Keep talking about it. You have zero responsibility to him and even if you were still in a relationship with him you wouldn't have to obey him - so why should you give any thought to what he wants you to do now?!

He cheated on you. He doesn't care that his relationship with another coworker is horribly hard for you. Please do not consider putting his feelings first in any way!

Teaandcakeat8 Thu 11-Feb-16 23:10:29

I'm also worried about my own professional reputation for being a trouble maker if I discuss it. I have a fair bit of responsibility in my role, as does he - we're both junior management - whereas his new gf is just in a '9-5' role without that responsibility on her. Therefore when he complains to me that she feels uncomfortable I'm worried it will damage my career - I don't want to be seen as making her life difficult (although I've not really anything against her, apart from thinking her slightly naive that it's a good idea).

Iamdobby63 Thu 11-Feb-16 23:35:40

Your friends that you have discussed him with, are they from work or separate?

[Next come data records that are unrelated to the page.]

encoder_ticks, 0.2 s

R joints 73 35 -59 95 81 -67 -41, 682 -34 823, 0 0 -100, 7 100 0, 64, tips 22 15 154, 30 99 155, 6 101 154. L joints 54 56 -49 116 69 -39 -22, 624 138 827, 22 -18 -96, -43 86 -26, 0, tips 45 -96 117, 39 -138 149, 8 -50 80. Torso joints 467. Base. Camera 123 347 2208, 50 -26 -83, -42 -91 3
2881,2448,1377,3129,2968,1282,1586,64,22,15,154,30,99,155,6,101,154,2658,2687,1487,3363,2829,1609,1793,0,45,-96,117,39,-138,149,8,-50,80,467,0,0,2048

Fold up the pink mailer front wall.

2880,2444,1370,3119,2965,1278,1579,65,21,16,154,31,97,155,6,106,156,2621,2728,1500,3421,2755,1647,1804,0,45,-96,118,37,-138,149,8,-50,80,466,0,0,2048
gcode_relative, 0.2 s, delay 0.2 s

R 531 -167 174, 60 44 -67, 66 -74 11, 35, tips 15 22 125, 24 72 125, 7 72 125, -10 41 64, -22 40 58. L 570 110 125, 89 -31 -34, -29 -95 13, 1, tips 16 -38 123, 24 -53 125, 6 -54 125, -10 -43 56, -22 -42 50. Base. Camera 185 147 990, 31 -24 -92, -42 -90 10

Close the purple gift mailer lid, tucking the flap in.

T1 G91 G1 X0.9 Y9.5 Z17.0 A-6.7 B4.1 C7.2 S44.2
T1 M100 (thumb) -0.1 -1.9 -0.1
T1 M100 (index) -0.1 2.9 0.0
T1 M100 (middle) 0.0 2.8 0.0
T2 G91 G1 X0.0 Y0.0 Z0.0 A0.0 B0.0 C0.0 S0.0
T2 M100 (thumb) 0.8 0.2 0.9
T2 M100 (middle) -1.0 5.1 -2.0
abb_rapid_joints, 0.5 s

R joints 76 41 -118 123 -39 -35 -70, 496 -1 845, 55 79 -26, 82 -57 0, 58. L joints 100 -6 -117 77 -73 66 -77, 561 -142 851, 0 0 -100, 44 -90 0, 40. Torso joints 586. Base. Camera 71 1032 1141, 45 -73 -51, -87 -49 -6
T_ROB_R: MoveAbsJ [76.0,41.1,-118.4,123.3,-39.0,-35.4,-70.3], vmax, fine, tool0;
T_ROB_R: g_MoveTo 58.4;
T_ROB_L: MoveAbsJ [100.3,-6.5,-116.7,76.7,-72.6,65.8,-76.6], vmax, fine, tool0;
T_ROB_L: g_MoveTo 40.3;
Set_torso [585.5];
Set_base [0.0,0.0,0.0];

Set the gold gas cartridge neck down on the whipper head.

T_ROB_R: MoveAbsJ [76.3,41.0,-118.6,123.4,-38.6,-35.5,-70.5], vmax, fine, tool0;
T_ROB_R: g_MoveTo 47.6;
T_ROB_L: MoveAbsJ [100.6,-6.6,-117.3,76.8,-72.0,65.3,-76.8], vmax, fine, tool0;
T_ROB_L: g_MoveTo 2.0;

AnyFucker Fri 12-Feb-16 07:01:15

well, use your own professional judgement about what is appropriate then.

PuellaEstCornelia Fri 12-Feb-16 07:05:45

Sorry but I think in these circumstances EVERYONE in the office will be talking about it whether you said anything or not!

Borninthe60s Fri 12-Feb-16 07:45:35

I would try to act as professionally as possible and refuse to discuss him and her at work. That way you are remaining totally professional. If others discuss them in your presence you can say (tongue in cheek) oh you know I can't possibly comment.

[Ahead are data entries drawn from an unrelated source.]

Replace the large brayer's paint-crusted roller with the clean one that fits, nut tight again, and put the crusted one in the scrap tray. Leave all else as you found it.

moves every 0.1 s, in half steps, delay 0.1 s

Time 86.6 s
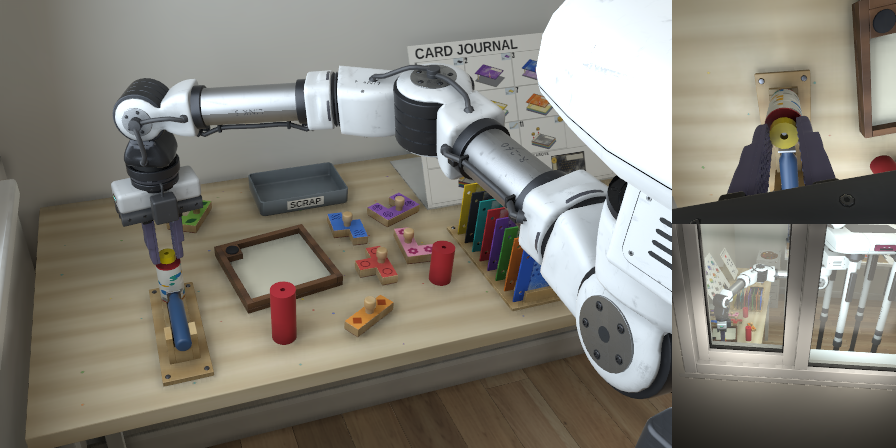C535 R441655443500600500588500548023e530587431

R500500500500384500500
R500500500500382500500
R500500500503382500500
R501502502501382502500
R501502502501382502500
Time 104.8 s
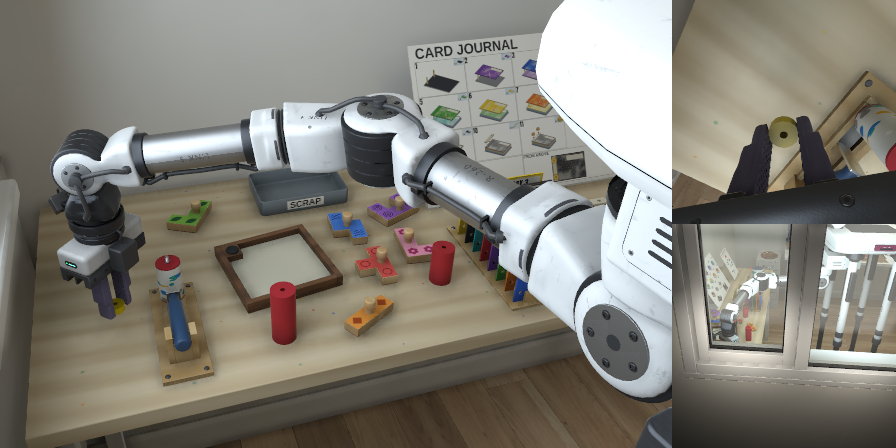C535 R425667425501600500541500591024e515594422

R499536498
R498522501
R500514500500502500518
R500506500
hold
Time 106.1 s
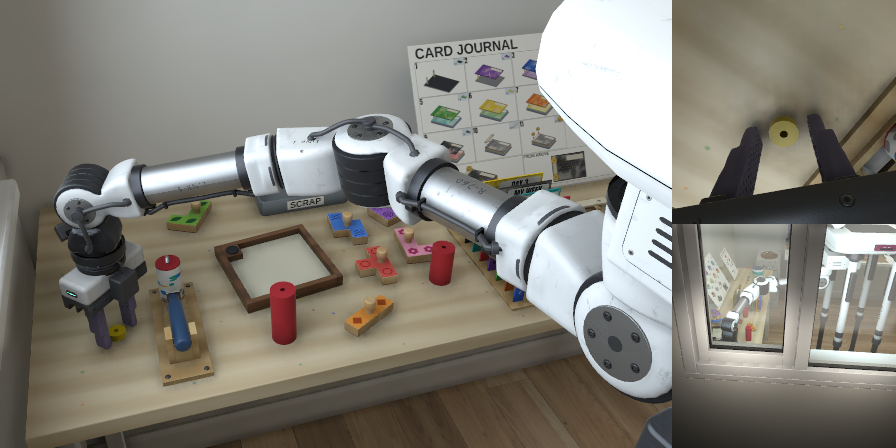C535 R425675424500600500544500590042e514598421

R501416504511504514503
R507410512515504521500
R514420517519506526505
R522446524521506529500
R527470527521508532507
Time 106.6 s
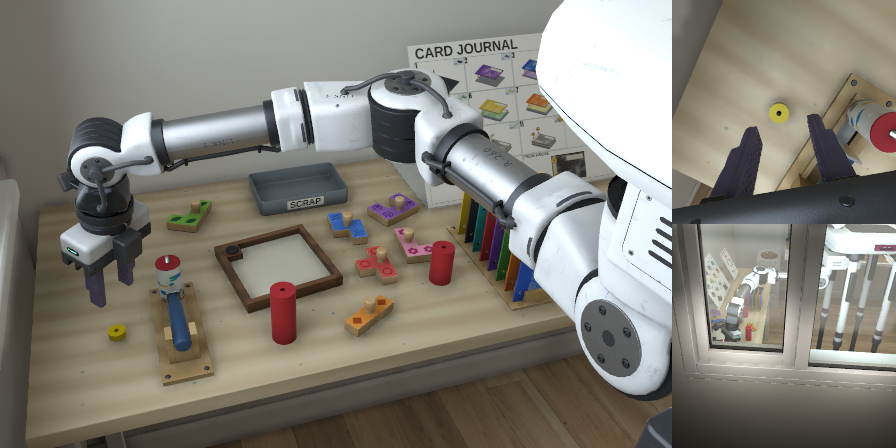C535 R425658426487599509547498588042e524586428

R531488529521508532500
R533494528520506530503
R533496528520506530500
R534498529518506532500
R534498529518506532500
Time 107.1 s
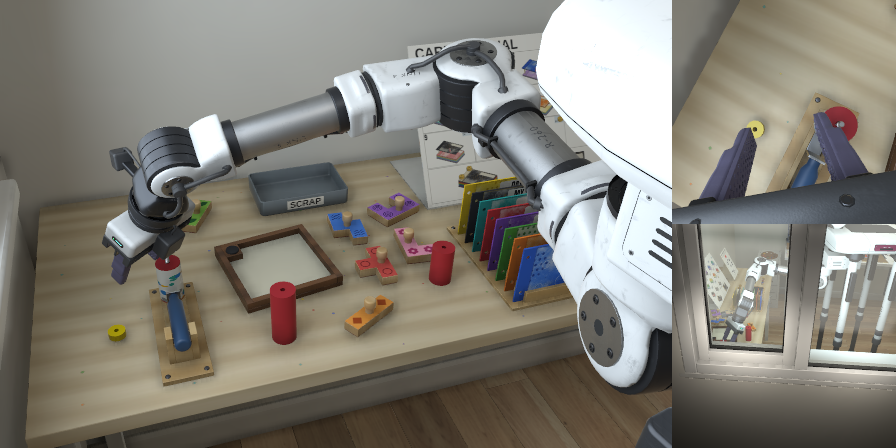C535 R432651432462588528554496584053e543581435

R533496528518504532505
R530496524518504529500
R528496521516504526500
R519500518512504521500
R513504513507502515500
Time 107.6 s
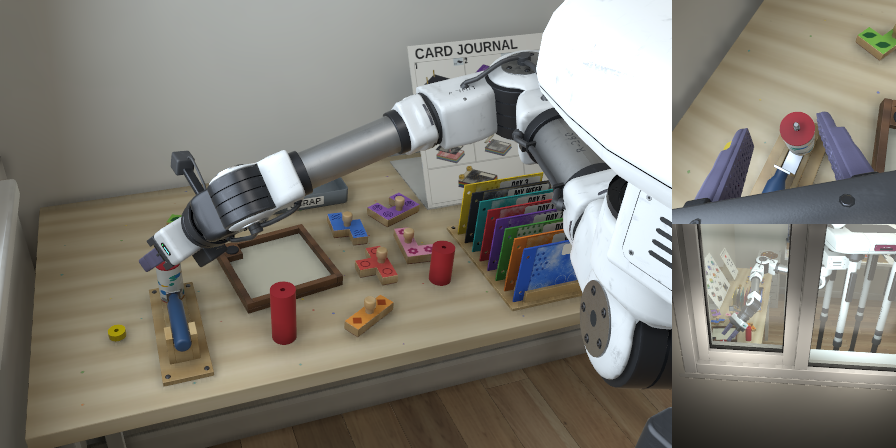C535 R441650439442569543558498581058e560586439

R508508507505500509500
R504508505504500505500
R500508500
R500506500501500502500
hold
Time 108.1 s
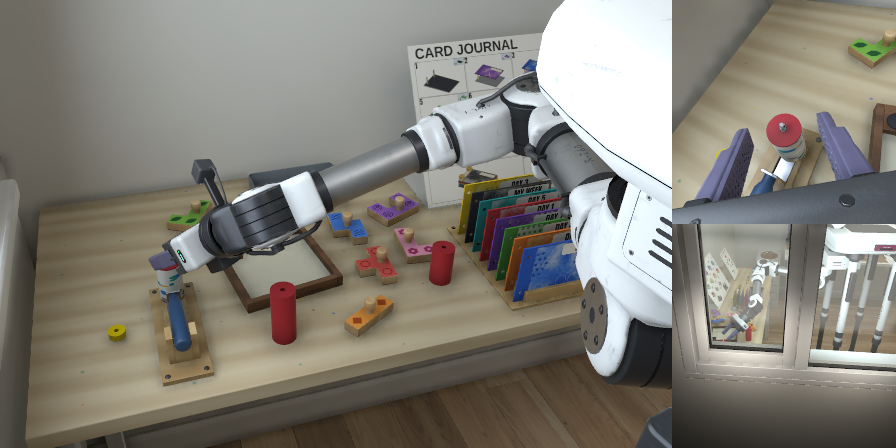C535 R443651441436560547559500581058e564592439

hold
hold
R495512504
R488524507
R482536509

I would also discuss this with your next in line and say you are concerned about the best way to handle it and welcome their support. Get everyone on board and remain professional. Take some annual leave if necessary but do not let the, ruin your job and life X

desertmum Fri 12-Feb-16 11:54:23

I agree with born - hard as it is you need to rise above it and not talk about it at work. Let his actions be what others judge him on, while you continue to act professionally and do a good job. Each day, week, month will get easier.

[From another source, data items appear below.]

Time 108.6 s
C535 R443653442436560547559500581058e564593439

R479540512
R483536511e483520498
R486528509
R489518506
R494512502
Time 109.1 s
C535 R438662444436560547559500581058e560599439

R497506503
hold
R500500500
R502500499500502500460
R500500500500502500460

flowers and cake because I do understand it must be very hard.

mix56 Fri 12-Feb-16 12:25:43

The split was looking to be pretty amicable. & then he got a new girlfriend (or overlapping) & you got jealous.

You are hurt, but are you going to talk about it daily to all the joint colleagues ? Sorry, It only has a limited shelf life, & then everyone will want to move on.
There is no going back, & whilst you can bad mouth him, it serves no purpose , other than possibly making you feel as though people will take sides & enjoy the little vendetta. & as you say may end up damaging your reputation.

I am not saying he can dictate what you can say & to whom. Just that everyone knows now.